Bartsia

Bartsia
Alpenhelm (Bartsia alpina)
Taxonomische indeling
Rijk:Plantae (Planten)
Stam:Embryophyta (Landplanten)
Klasse:Spermatopsida (Zaadplanten)
Clade:Bedektzadigen
Clade:'nieuwe' Tweezaadlobbigen
Clade:Lamiiden
Orde:Lamiales
Familie:Orobanchaceae (Bremraapfamilie)
Geslacht
Bartsia
L. (1753)
Typesoort
Bartsia alpina L. (1753)
Bartsia alpina
Afbeeldingen op Wikimedia Commons Wikimedia Commons
Bartsia op Wikispecies Wikispecies
Portaal  Portaalicoon   Biologie

Bartsia is een geslacht van kruidachtige planten uit de bremraapfamilie (Orobanchaceae). Het geslacht omvat een soort Bartsia alpina.[1]

Naamgeving en etymologie

De botanische naam Bartsia is door Linnaeus vernoemd naar Johann Bartsch (1709-1738), een botanicus en arts uit Königsberg.

Kenmerken

Bartsia omvat meerjarige-, soms eenjarige kruidachtige planten.

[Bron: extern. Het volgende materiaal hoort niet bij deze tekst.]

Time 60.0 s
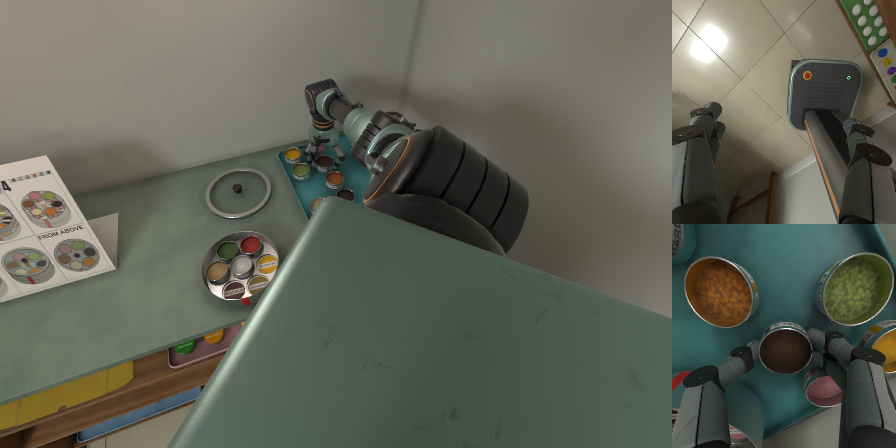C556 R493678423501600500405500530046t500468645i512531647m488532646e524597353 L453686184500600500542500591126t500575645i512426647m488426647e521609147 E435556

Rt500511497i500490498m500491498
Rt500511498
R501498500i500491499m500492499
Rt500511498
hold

Het zijn net als de bremrapen halfparasieten, die met zuignappen aan de wortels (haustoria) de wortels van waardplanten binnendringen en water en voedingszouten opnemen.

De plant heeft meestal zittende, ei- tot lancetvormige stengelbladeren met gekartelde bladranden, die naar boven toe meer op de schutbladen lijken.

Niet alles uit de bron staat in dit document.